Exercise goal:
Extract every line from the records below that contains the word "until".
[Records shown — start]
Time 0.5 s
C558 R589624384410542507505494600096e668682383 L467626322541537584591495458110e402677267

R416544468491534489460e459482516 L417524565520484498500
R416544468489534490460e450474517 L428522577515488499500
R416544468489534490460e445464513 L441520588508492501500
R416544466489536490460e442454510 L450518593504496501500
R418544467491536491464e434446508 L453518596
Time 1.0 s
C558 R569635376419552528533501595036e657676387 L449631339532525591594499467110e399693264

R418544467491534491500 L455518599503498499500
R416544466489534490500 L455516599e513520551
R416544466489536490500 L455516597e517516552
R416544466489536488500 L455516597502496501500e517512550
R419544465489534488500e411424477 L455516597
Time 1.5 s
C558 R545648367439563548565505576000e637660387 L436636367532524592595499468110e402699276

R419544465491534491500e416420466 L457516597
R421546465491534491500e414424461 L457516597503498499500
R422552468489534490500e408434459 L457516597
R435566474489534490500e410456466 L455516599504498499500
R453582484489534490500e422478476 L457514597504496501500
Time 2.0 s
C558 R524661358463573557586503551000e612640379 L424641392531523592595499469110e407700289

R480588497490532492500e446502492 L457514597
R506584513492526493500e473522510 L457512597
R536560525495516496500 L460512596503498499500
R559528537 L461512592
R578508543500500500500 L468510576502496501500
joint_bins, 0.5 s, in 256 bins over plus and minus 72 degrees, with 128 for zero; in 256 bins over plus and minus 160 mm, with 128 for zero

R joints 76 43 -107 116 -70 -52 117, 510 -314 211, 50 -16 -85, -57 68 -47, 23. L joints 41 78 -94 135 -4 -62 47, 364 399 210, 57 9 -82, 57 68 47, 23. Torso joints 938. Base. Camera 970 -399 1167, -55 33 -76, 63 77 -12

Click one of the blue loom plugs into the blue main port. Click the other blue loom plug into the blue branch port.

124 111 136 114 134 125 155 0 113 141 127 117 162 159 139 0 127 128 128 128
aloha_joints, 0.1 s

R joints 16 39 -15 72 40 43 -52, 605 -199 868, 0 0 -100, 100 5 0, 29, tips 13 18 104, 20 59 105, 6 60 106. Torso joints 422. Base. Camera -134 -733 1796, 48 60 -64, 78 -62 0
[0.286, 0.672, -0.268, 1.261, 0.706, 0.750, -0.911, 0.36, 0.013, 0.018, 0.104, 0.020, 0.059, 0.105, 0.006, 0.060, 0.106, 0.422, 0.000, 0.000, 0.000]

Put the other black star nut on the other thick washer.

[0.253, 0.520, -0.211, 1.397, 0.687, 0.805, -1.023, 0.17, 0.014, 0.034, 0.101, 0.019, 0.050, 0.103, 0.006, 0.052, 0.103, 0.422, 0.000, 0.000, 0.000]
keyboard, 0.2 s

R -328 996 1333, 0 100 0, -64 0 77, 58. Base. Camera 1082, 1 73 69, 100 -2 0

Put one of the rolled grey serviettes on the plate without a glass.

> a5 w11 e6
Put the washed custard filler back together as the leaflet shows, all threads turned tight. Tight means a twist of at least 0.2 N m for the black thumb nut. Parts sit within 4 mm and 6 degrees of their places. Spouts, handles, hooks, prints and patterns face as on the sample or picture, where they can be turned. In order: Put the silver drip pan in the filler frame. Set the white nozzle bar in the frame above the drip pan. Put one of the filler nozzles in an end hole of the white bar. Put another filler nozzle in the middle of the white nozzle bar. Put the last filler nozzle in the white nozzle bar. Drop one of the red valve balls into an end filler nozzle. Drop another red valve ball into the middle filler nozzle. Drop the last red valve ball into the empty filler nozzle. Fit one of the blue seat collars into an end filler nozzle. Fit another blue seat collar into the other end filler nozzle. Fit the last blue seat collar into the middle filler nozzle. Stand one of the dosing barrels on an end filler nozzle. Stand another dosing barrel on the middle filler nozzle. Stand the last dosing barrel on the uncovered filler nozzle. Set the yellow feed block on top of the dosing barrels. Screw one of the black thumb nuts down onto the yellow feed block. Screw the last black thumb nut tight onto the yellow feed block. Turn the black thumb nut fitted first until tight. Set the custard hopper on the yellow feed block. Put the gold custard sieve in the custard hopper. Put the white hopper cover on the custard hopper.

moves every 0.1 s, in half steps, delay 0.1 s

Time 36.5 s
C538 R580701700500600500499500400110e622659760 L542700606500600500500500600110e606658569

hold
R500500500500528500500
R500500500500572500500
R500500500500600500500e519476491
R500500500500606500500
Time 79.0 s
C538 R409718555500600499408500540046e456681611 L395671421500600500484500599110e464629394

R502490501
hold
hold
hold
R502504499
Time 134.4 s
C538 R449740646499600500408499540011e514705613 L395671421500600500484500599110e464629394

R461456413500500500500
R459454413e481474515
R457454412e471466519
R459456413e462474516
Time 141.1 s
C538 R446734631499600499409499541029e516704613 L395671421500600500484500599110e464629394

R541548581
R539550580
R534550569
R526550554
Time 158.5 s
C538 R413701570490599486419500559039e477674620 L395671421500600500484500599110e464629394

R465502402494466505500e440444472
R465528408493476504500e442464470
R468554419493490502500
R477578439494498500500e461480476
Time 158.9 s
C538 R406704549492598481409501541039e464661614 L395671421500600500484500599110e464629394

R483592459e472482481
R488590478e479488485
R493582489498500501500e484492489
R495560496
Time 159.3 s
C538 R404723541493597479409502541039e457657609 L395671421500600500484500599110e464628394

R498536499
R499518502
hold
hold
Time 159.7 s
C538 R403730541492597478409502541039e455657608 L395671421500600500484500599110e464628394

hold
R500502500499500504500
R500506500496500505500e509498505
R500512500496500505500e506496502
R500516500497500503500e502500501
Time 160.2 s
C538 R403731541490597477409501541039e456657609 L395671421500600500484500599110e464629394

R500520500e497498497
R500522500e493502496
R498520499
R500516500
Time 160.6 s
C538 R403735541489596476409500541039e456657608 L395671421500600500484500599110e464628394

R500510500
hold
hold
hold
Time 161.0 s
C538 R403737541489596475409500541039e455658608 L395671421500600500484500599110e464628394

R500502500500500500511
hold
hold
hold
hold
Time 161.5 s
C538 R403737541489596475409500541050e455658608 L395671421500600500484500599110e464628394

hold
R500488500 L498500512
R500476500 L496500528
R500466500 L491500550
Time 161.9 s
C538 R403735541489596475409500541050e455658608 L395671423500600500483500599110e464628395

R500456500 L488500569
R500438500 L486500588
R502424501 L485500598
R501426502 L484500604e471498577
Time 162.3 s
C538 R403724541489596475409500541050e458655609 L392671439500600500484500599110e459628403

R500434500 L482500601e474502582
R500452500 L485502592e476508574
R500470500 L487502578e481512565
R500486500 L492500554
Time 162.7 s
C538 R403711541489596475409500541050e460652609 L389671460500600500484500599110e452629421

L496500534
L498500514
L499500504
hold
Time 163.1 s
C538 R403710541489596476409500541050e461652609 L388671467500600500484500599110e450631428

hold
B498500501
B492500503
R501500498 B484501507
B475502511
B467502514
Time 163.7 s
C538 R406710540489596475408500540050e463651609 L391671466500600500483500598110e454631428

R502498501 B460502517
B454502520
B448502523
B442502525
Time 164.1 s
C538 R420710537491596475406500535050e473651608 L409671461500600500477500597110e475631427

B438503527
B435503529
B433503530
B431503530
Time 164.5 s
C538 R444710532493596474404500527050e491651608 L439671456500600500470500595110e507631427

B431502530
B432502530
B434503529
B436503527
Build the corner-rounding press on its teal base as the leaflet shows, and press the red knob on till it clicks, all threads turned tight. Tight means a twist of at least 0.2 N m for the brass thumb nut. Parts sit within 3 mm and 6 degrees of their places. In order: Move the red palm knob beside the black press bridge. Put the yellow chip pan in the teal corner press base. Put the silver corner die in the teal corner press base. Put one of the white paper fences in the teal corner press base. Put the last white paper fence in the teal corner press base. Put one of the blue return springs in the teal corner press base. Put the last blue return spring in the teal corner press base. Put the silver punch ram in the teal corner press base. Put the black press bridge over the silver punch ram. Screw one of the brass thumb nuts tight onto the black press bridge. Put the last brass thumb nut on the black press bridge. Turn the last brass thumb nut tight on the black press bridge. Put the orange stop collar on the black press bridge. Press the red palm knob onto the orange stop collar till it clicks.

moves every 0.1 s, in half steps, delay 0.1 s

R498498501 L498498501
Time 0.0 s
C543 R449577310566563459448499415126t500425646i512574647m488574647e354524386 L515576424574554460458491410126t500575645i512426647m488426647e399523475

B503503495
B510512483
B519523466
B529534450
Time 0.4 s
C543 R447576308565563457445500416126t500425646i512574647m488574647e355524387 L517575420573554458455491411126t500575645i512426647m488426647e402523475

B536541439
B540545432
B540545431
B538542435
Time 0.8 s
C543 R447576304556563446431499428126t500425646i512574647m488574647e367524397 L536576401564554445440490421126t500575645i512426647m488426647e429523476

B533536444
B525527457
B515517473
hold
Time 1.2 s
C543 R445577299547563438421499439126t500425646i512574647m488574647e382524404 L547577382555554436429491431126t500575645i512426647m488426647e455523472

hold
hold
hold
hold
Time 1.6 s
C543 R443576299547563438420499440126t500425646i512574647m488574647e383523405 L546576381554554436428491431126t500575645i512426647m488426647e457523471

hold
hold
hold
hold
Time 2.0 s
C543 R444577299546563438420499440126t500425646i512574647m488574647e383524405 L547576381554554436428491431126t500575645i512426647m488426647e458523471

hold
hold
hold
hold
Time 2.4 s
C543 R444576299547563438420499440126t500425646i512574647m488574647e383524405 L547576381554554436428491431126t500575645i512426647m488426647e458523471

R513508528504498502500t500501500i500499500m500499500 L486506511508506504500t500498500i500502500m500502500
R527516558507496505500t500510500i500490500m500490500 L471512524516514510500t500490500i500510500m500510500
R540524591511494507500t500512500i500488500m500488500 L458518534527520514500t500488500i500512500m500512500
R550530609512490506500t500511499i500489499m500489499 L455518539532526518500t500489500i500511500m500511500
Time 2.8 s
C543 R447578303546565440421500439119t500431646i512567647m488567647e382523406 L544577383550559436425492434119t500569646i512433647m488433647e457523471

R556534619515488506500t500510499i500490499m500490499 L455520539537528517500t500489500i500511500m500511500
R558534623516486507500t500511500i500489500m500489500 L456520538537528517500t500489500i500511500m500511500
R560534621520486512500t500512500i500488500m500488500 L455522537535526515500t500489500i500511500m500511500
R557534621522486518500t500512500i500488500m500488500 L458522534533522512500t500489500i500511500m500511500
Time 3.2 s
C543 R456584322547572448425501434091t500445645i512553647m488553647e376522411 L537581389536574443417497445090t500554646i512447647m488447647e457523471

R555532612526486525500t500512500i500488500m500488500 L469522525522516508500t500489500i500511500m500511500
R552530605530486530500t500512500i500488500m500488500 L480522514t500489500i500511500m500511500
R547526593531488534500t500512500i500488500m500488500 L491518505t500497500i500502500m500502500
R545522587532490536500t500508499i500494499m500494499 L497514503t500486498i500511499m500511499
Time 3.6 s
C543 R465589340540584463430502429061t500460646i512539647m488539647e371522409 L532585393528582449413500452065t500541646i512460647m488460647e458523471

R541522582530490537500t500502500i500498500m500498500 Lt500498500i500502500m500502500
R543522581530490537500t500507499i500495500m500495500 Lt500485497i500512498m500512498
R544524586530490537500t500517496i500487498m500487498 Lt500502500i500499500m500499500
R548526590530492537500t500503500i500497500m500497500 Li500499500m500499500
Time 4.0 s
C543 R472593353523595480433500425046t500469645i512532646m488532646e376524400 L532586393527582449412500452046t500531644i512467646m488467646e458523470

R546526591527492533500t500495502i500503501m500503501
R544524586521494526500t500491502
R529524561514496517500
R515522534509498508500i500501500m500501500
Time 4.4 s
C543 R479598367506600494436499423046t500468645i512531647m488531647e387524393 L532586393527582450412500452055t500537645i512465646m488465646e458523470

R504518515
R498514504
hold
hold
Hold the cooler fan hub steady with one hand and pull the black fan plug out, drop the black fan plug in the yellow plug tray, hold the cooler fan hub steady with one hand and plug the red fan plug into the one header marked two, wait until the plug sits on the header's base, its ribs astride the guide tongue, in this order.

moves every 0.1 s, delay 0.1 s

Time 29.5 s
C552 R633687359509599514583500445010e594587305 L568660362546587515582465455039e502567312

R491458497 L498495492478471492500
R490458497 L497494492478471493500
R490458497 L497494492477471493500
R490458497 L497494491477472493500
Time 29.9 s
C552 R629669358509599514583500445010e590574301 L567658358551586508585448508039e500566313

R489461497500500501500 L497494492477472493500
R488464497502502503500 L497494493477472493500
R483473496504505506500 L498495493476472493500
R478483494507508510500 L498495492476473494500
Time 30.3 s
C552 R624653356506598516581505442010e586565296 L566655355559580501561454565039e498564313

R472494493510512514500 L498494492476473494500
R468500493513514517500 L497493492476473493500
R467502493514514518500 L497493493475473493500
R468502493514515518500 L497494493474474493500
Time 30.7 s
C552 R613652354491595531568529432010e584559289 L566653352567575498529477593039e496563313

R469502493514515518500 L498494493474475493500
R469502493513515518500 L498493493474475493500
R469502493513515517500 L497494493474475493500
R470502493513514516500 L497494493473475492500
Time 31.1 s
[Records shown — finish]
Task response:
Put the washed custard filler back together as the leaflet shows, all threads turned tight. Tight means a twist of at least 0.2 N m for the black thumb nut. Parts sit within 4 mm and 6 degrees of their places. Spouts, handles, hooks, prints and patterns face as on the sample or picture, where they can be turned. In order: Put the silver drip pan in the filler frame. Set the white nozzle bar in the frame above the drip pan. Put one of the filler nozzles in an end hole of the white bar. Put another filler nozzle in the middle of the white nozzle bar. Put the last filler nozzle in the white nozzle bar. Drop one of the red valve balls into an end filler nozzle. Drop another red valve ball into the middle filler nozzle. Drop the last red valve ball into the empty filler nozzle. Fit one of the blue seat collars into an end filler nozzle. Fit another blue seat collar into the other end filler nozzle. Fit the last blue seat collar into the middle filler nozzle. Stand one of the dosing barrels on an end filler nozzle. Stand another dosing barrel on the middle filler nozzle. Stand the last dosing barrel on the uncovered filler nozzle. Set the yellow feed block on top of the dosing barrels. Screw one of the black thumb nuts down onto the yellow feed block. Screw the last black thumb nut tight onto the yellow feed block. Turn the black thumb nut fitted first until tight. Set the custard hopper on the yellow feed block. Put the gold custard sieve in the custard hopper. Put the white hopper cover on the custard hopper.
Hold the cooler fan hub steady with one hand and pull the black fan plug out, drop the black fan plug in the yellow plug tray, hold the cooler fan hub steady with one hand and plug the red fan plug into the one header marked two, wait until the plug sits on the header's base, its ribs astride the guide tongue, in this order.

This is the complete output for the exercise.